To everyone’s surprise, when Mr Kelsey was asked the same question he said: “What Grahame said”. In other words, the ADHA does acknowledge a good degree of its current shortfall, and is at least looking hard at the technology that can make the MHR idea really fly the way it is meant to.

FHIR has a long way to go and part of that journey requires the government stops pussy-footing around and helps fund the faster development of this revolutionary technology. The US and UK governments have embraced FHIR. Australian hasn’t yet, probably because it signals a future that means the giant, centralised current iteration of MHR is already outdated.

But at least the ADHA admits it. That’s a great start.

  1. It’s been a lightning rod of controversy around which big changes have begun to catalyse in digital health, and not just on electronic health records.

Being controversial really isn’t such a bad thing really if you want people to focus on something that is hard to understand, vitally important, but has been ignored for many years. Many people would describe the idea of secure and distributed data sharing between patients and our healthcare system as a “wicked” problem – one that is near impossible to solve without massive collaboration and thinking.

The MHR has focussed the nation on something that is really important to all our futures. The ADHA has made a few mistakes. And upset a lot of people, doctors included. But there is a silver lining in that in that digital health is getting the attention it deserves. And some of the debate is surely leading us all to understand just a bit better how hard the job of the ADHA has been and that maybe  it needs help and love as well as the constructive criticism.

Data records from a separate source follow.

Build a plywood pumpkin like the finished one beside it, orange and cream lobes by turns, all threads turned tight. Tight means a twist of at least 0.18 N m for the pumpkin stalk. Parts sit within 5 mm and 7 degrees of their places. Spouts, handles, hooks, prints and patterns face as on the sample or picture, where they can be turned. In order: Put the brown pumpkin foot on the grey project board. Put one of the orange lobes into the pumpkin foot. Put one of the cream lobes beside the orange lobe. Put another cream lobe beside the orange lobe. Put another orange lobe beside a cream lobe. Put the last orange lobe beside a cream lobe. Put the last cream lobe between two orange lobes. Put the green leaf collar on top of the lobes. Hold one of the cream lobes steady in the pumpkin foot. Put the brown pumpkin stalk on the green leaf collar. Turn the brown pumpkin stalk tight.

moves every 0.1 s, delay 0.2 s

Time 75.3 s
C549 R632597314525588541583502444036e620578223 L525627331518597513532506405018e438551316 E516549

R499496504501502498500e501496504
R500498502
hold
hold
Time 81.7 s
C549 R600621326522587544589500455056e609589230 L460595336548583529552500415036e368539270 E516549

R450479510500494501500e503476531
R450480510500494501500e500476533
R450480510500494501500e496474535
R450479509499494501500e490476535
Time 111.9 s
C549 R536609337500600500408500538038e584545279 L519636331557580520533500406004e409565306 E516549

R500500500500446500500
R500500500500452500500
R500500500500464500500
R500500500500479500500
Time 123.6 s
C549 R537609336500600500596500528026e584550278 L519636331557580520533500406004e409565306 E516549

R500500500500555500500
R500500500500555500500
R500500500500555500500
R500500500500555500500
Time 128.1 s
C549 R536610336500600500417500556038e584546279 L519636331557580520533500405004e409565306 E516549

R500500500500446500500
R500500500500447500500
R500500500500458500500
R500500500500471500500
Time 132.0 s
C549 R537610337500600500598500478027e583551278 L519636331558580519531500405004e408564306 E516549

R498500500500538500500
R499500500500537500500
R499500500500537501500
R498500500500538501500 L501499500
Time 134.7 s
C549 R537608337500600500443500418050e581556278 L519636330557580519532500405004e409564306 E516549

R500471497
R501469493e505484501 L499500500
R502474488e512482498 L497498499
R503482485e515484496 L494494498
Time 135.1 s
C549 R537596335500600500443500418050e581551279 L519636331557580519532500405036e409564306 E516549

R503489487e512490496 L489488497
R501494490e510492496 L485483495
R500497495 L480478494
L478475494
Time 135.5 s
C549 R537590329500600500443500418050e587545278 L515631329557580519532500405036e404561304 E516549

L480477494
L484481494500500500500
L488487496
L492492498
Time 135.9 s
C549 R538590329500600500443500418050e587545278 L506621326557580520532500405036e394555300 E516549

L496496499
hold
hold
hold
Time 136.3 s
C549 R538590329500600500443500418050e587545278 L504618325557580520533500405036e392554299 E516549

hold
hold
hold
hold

Let’s look at opt out as a clever way to engage Australians in a subject they were never really going to get their heads into unless we really upset them with some decisions we made without them. It worked. Now let’s take all that feedback and get on with things. Rome wasn’t built in a day.

  1. Collaboration is not a dirty word in healthcare anymore

One of the amazing things that is carrying the FHIR web sharing standard into  places it should never had been this quickly is what Mr Grieve, describes as “the community”. The community, at its core, is most of the developers who understand things such as HL-7, and the difficulty of sharing data in health, as opposed to other, far more advanced,  digital markets such as finance, travel and retail.

Health hasn’t been disrupted like those markets because it is much more complex and harder to do. It involves governments, life and death and risk, lots of regulation, and, doctors, whose minds are not easily changed.

But “the community” is rallying around digital health, and around the FHIR standard. At its beating heart, this community is all about collaboration these days.

FHIR had its origins in collaboration. Its founder just wanted to release the power of the web to health, so developed it initially as means of more easily getting complex offline data onto the web to be shared more seamlessly.

He then gave the standard to the HL-7 global organisation for free, as an open standard. Like other famous open standard software projects, such as Linux, Apache, Git, Java and Android even, Mr Grieve worked out that things would progress if he shared his work with the community and encouraged that community to keep sharing.

Healthcare software’s history has been pretty much the opposite to collaboration. But FHIR, and the MHR have forced so many parties together for the greater good.

That “collaboration”, both among developers, and now increasingly among competing companies (Cerner vs Epic for example) and governments (state vs federal), is the new black.  MHR has helped that process.

Every other market that has been digitally transformed woke up to collaboration. Now health has as well, thanks, in part, to the MHR.